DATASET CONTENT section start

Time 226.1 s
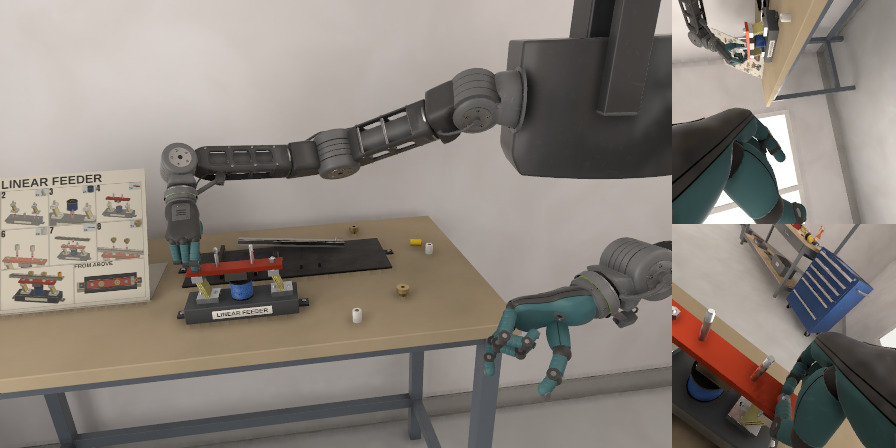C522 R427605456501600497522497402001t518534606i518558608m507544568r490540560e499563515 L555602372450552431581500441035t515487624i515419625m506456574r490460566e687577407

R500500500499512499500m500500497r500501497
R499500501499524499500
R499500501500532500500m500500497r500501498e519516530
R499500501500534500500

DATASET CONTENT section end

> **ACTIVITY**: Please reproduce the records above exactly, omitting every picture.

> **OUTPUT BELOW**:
Time 226.1 s
C522 R427605456501600497522497402001t518534606i518558608m507544568r490540560e499563515 L555602372450552431581500441035t515487624i515419625m506456574r490460566e687577407

R500500500499512499500m500500497r500501497
R499500501499524499500
R499500501500532500500m500500497r500501498e519516530
R499500501500534500500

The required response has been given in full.